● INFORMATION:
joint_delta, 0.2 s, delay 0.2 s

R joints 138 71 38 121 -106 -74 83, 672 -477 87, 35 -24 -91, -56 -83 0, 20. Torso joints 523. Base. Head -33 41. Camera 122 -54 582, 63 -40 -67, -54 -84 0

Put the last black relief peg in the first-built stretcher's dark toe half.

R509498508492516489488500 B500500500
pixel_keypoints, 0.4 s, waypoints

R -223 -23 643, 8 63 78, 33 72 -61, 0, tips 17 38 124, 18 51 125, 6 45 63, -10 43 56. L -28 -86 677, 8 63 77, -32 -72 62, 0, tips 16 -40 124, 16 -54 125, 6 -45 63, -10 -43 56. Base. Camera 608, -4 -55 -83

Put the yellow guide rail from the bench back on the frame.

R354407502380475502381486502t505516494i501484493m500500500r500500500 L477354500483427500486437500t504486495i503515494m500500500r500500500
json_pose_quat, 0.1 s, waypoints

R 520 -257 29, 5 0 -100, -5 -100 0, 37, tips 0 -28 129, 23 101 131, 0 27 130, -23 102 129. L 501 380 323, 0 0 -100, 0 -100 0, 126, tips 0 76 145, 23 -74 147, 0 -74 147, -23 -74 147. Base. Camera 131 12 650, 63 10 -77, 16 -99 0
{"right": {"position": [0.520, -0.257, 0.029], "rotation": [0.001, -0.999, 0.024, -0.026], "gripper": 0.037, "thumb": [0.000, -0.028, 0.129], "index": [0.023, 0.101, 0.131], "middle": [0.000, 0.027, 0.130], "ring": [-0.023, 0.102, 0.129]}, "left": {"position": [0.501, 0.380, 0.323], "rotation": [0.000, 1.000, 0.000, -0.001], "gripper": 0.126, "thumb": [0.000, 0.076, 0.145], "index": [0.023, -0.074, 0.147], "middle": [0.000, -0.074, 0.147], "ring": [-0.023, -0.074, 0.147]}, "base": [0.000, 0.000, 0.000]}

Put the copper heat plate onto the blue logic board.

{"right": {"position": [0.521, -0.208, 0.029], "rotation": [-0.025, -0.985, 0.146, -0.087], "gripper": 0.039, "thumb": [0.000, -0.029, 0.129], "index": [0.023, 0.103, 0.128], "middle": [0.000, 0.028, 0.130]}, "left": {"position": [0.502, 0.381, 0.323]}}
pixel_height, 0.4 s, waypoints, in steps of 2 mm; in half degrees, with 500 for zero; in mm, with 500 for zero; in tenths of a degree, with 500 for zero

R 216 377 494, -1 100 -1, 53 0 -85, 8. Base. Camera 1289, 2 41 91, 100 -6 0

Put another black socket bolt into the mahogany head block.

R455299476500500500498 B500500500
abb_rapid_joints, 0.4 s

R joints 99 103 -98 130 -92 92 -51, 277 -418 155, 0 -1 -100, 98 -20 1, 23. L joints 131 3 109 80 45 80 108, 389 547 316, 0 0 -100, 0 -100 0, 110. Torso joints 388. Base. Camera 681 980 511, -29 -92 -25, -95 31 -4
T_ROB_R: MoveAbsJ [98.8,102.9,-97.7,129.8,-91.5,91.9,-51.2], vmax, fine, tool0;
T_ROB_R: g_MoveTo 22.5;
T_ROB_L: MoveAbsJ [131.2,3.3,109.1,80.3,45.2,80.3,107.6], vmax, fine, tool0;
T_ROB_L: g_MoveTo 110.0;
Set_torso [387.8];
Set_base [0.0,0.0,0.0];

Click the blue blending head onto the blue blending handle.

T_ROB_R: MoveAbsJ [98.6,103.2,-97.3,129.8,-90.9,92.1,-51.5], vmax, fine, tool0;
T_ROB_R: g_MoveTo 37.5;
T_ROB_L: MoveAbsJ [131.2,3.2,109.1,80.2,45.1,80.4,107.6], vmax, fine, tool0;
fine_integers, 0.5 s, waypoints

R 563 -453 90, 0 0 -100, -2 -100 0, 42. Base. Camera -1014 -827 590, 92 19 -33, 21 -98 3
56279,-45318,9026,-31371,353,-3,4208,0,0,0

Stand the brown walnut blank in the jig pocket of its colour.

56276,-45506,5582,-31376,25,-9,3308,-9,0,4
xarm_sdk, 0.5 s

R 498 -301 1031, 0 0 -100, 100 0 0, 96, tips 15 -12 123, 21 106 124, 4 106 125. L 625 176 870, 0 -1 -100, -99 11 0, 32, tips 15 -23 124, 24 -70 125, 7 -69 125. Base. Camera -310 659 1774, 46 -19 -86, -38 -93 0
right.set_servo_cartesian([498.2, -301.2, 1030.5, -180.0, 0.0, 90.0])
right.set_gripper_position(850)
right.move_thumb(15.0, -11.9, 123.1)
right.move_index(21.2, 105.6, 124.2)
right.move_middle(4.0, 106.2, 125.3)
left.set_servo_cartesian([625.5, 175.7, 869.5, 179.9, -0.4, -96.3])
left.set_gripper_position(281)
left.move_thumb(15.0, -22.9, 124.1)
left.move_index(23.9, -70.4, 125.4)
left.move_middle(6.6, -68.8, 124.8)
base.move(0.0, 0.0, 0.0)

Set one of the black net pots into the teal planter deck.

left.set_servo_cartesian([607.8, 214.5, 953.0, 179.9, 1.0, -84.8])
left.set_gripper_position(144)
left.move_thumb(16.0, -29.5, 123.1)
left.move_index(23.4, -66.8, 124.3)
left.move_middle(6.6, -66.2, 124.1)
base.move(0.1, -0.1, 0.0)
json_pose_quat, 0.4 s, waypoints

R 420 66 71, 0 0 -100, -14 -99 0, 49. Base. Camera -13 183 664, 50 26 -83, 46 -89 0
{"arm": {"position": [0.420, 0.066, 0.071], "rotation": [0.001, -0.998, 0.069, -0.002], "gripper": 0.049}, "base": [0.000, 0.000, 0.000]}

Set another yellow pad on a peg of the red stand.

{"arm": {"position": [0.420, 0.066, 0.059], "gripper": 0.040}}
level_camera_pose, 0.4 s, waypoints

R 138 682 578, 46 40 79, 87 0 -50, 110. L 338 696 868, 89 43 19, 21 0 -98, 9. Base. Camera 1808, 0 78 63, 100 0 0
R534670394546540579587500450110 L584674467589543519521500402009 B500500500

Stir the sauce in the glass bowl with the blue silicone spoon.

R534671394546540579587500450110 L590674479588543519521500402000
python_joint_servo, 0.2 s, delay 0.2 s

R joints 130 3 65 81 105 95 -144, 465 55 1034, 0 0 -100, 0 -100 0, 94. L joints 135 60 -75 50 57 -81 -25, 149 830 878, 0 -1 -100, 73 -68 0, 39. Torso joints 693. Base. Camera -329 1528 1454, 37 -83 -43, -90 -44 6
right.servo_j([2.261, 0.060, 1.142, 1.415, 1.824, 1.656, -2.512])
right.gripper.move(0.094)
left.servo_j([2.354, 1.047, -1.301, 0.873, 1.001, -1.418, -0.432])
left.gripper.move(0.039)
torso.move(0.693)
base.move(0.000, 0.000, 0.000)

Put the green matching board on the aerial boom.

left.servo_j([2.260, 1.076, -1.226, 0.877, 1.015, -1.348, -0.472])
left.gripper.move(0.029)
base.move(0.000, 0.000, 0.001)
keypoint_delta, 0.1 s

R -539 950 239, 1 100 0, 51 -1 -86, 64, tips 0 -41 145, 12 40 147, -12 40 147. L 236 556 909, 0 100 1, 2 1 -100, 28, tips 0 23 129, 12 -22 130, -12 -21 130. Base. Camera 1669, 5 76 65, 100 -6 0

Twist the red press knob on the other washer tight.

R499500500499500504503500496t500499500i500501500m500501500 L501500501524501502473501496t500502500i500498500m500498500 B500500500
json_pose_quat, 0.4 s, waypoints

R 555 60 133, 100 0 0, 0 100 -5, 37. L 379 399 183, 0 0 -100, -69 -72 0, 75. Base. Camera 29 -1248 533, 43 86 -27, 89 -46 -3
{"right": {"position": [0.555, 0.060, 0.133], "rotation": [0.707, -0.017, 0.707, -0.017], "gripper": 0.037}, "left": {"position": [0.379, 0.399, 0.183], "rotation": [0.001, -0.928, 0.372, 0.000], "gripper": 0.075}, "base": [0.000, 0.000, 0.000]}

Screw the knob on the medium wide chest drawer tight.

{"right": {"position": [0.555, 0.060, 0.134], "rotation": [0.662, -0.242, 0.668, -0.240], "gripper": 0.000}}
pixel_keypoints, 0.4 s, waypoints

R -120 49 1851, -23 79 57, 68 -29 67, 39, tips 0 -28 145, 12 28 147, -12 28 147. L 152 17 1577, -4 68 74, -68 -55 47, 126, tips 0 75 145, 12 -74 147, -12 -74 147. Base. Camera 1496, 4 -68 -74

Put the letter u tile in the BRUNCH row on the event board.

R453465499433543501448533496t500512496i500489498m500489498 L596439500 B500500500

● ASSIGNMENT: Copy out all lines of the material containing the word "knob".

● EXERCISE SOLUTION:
Twist the red press knob on the other washer tight.
Screw the knob on the medium wide chest drawer tight.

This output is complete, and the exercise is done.